O ex-juiz não poderá bater somente em uma tecla para que tenha reais chances de sucesso nessa importante empreitada.
O primeiro presidente eleito de forma direta no período, Fernando Collor, esculpiu a imagem de “caçador de marajás” durante seu mandato como governador de Alagoas. Fernando Henrique, o ministro da Fazenda que acabou com o período de inflação alta, também era visto como um candidato da renovação e fora da política tradicional. Lula certamente não era o político tradicional e trazia ares de renovação, além de ser fortemente associado aos direitos trabalhistas e às classes menos favorecidas.
A forte redução da pobreza, aumento da renda e melhora na distribuição de renda em seus dois governos foram suficientes para eleger Dilma Rousseff, vista como um governo de continuidade do seu antecessor. Finalmente, apesar de quase três décadas como deputado federal, Jair Bolsonaro conseguiu construir a imagem de um político que não estava associado à política tradicional e que representava os valores tradicionais da família brasileira e o combate à corrupção.

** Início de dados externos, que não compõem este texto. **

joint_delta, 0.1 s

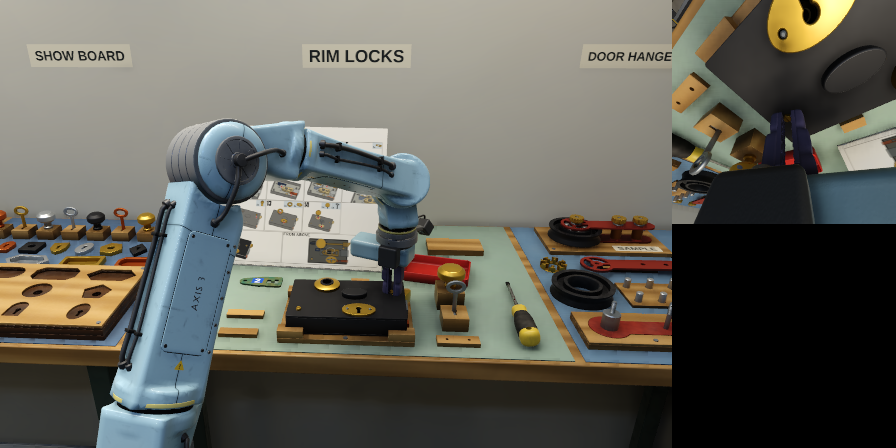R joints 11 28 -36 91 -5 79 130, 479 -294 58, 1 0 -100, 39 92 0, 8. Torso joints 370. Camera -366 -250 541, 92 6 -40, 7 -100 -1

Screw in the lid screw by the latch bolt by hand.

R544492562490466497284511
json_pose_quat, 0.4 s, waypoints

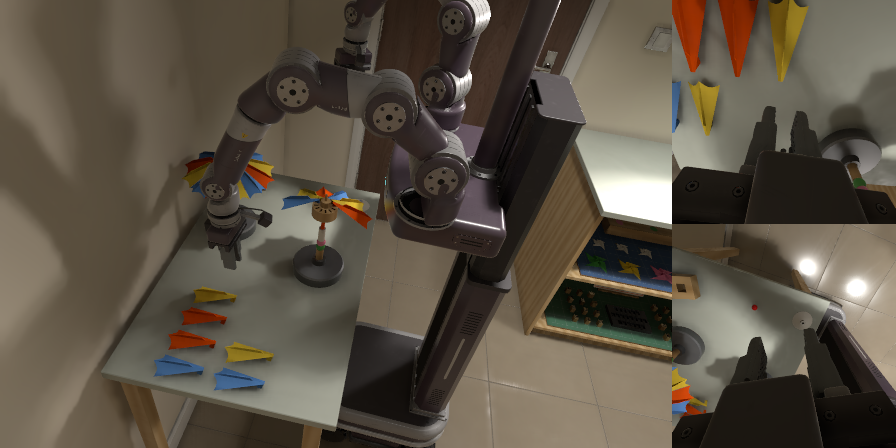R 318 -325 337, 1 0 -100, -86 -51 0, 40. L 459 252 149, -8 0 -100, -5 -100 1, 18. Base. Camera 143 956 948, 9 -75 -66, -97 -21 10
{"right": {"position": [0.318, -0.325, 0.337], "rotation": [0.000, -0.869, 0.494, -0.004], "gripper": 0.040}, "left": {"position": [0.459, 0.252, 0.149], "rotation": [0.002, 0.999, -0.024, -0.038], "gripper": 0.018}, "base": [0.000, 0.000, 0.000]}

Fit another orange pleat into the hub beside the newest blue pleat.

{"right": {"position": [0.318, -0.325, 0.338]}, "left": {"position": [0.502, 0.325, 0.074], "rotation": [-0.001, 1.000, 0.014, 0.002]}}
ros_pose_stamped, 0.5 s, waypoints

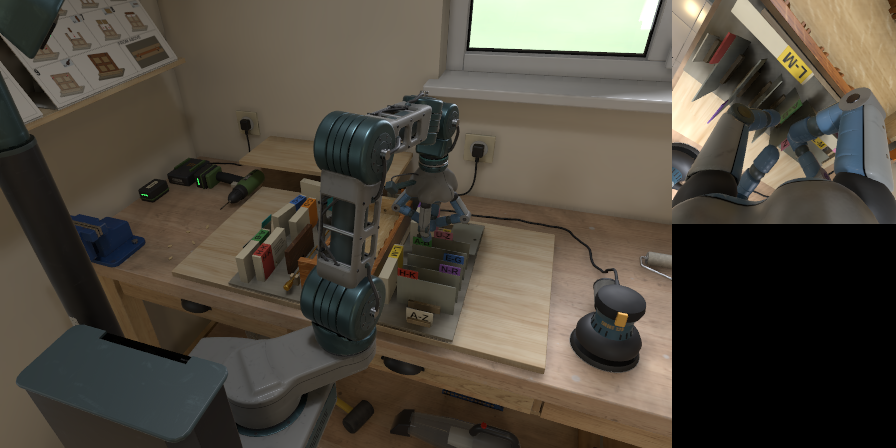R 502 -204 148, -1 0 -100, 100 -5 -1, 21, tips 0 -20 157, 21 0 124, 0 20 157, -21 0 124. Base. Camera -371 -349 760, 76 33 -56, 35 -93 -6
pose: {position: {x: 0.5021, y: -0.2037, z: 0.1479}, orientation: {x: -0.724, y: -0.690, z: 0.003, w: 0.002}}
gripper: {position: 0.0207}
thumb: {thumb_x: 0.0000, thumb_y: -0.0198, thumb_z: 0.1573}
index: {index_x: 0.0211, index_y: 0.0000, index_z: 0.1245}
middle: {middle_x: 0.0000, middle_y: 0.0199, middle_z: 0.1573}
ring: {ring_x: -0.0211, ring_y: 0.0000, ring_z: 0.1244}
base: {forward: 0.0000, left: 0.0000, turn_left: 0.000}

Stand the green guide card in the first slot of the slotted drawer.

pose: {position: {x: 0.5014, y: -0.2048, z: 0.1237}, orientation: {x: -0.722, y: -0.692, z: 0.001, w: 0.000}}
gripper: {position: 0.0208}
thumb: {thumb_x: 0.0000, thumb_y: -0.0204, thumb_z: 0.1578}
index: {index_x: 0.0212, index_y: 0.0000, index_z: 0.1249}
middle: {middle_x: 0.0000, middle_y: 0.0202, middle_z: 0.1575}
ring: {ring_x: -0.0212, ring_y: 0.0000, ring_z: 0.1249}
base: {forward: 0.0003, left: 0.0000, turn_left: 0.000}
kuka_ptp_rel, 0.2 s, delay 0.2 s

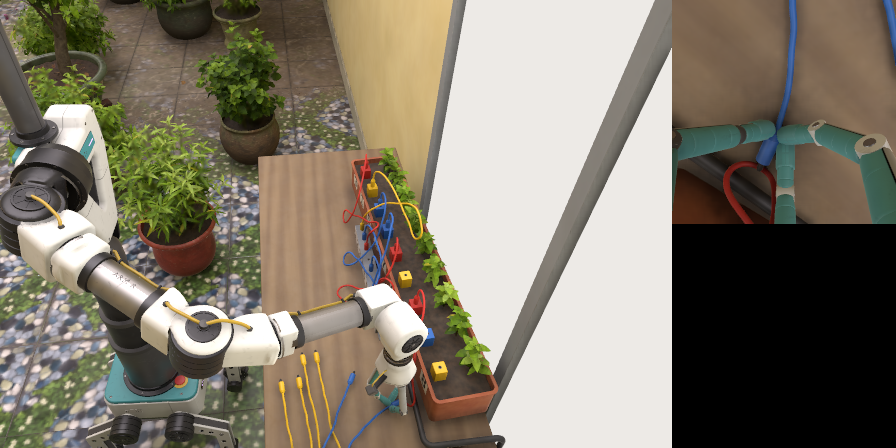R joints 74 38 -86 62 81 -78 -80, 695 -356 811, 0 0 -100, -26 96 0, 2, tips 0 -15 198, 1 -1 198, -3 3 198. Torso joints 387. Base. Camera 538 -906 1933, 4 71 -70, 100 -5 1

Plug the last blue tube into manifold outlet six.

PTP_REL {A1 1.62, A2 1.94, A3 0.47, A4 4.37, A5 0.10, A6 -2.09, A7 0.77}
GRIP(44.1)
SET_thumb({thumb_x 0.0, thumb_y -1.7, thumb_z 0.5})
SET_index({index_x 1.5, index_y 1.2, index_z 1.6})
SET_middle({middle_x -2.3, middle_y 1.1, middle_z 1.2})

De todos os candidatos da chamada “terceira via” para as eleições de 2022, Sergio Moro é aquele que mais se aproxima das características de um candidato de fora da política tradicional e com um feito relevante que ganhou notoriedade em nível nacional. Certamente, o ex-ministro da Justiça não é um político, muito menos tradicional. Seus feitos como juiz da Lava Jato lhe deram projeção nacional como uma das principais figuras do país na luta contra a corrupção, sobretudo de figuras políticas e empresários com enorme poder político e econômico. Nunca na história de nosso país se viu uma operação como a Lava Jato, que colocasse atrás das grades políticos de peso e empresários poderosos que tinham relações promíscuas com o setor público, ameaçando várias outras figuras poderosas e corruptas que acumulam fortuna e prestígio à custa do povo brasileiro.
Certamente o ex-juiz não poderá bater somente em uma tecla para que tenha reais chances de sucesso nessa importante empreitada. Mostrar que está cercado por técnicos competentes em áreas como economia, saúde, educação e redução da pobreza, trazendo propostas nessas áreas que sejam coerentes, será fundamental para trazer confiança em sua candidatura. Também será fundamental mostrar que tem “jogo de cintura” para trazer apoio de políticos de diferentes partidos, elemento essencial para a governabilidade de qualquer presidente da República, mas sem entrar no jogo tradicional da política brasileira. No entanto, não deve deixar de enfatizar seus pontos fortes, que serão essenciais para trazer e consolidar o apoio popular.
O presidente Bolsonaro comemorou como sendo um “gol de placa” a ida de Moro para o Ministério da Justiça. No entanto, hoje parece que foi mais um “tiro no próprio pé”, pois é o pré-candidato com chances reais de tirá-lo do segundo turno. Tarefa que não parece ser tão difícil diante de tantos erros do atual governo nas mais diversas áreas.
Luciano Nakabashi, doutor em Economia, é professor associado da Fearp/USP e coordenador do Programa de Pós-Graduação em Economia da Fearp/USP.